There are a finite number of reasons that will justify the refusal of a flexible working request these are:

– the burden of additional costs;

– detrimental effect on ability to meet customer demand;

– inability to reorganise work among existing staff;

– inability to recruit additional staff;

– detrimental impact on quality;

– detrimental impact on performance;

– insufficiency of work during the periods the employee proposes to work; or

– planned structural changes.

You should not refuse a request just on the basis of a reasons above though, you will need to demonstrate why any of the above apply.

9) If an employee is signed off work after you commence a disciplinary or capability procedure, can you continue that process?

In short, yes. However, the process may take a little longer and depending on the reason for their absence you may need to consider making adjustments, for example:

– extending the right to a companion to their family member;

– offering to meet in a neutral place;

– arranging to have regular breaks; or

– offering for them to provide submissions in writing.

10) Are you still responsible for the health and safety of staff working from home?

Employers are responsible for ensuring a safe working environment for staff regardless of where they work.

If you’re introducing flexible working or homeworking on a permanent basis you need to ensure that staff have appropriate health and safety measures in place. We recommended discussing homeworking setups with staff and producing a risk assessment for each individual’s home environment.

11) If your employees discriminate against or harass another person (such as a colleague, client or, supplier), can you be held liable for their conduct?

You can.

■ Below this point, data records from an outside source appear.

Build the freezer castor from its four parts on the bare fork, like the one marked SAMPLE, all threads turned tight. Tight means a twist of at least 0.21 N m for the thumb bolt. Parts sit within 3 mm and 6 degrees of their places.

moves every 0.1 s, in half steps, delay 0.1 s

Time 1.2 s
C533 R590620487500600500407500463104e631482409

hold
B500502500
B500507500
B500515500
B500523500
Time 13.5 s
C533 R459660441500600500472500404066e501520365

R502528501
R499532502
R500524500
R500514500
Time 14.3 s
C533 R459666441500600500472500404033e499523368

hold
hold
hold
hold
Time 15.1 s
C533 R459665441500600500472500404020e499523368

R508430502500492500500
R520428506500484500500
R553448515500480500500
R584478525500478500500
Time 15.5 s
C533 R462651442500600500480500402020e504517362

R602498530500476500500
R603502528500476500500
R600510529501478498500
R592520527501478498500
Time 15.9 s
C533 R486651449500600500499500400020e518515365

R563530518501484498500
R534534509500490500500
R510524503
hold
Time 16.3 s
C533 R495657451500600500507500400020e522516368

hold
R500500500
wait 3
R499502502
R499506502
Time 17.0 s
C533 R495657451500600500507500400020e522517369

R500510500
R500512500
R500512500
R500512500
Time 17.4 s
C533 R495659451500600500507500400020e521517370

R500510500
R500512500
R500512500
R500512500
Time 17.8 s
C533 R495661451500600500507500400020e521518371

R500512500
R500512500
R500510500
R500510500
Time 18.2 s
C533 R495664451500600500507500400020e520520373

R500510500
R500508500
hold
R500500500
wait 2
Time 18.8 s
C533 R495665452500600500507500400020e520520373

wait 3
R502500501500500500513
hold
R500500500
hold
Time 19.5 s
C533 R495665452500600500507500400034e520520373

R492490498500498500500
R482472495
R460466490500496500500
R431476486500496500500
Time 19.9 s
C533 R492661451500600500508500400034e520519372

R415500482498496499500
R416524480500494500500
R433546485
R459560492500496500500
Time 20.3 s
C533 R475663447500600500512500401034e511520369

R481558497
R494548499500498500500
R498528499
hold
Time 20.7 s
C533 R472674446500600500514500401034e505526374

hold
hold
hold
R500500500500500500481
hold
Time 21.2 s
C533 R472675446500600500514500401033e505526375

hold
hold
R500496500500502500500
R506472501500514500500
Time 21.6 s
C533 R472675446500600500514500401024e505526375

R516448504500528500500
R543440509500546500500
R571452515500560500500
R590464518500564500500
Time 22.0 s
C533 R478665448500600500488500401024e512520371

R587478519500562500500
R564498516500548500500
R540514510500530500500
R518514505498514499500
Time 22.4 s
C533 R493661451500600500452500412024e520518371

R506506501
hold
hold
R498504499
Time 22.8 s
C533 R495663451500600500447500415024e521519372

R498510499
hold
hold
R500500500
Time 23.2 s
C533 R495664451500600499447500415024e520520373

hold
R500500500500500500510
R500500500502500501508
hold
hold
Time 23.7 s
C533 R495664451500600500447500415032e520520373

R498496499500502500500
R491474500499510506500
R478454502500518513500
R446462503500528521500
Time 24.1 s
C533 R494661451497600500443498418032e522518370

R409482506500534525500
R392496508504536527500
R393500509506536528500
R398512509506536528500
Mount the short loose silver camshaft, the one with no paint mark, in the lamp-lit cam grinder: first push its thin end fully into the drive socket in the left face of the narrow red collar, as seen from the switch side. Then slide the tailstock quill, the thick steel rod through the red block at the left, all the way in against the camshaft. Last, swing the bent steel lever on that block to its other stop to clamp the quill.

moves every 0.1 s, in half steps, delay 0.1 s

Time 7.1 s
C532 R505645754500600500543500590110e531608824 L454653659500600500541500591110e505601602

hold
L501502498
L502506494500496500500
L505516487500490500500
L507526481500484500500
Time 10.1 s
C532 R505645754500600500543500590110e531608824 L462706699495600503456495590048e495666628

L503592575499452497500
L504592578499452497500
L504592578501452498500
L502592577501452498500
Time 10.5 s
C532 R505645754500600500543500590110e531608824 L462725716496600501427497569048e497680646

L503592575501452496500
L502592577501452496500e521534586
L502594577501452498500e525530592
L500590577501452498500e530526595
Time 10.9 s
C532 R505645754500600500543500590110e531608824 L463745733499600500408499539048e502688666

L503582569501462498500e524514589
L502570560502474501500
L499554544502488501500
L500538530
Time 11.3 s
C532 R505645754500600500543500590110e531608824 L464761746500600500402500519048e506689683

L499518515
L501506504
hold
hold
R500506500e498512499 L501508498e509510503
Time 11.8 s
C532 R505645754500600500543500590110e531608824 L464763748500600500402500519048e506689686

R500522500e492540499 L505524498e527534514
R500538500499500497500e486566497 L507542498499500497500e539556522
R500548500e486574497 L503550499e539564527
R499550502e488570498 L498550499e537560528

This is known as vicarious liability.

Under the Equality act 2010 employers can be vicariously liable for an employee’s discriminatory acts and must take reasonable steps to prevent discrimination and harassment in the workplace. If you don’t have equal opportunities training and an equal opportunities policy in place, it may be quite difficult to demonstrate that you have taken reasonable steps.

12) Can disciplinary or capability processes be used interchangeably?

No. Disciplinary and capability processes are distinct and designed to deal with very different employment issues.

A disciplinary matter should only be used to deal with an employee’s poor behaviour and conduct. A capability issue will arise where an employee lacks skills, training, or experience, or is too sick for a return to work to be feasible.

We like to say that capability processes are for when an employee can’t do what they’re being asked, and a disciplinary is for when they won’t.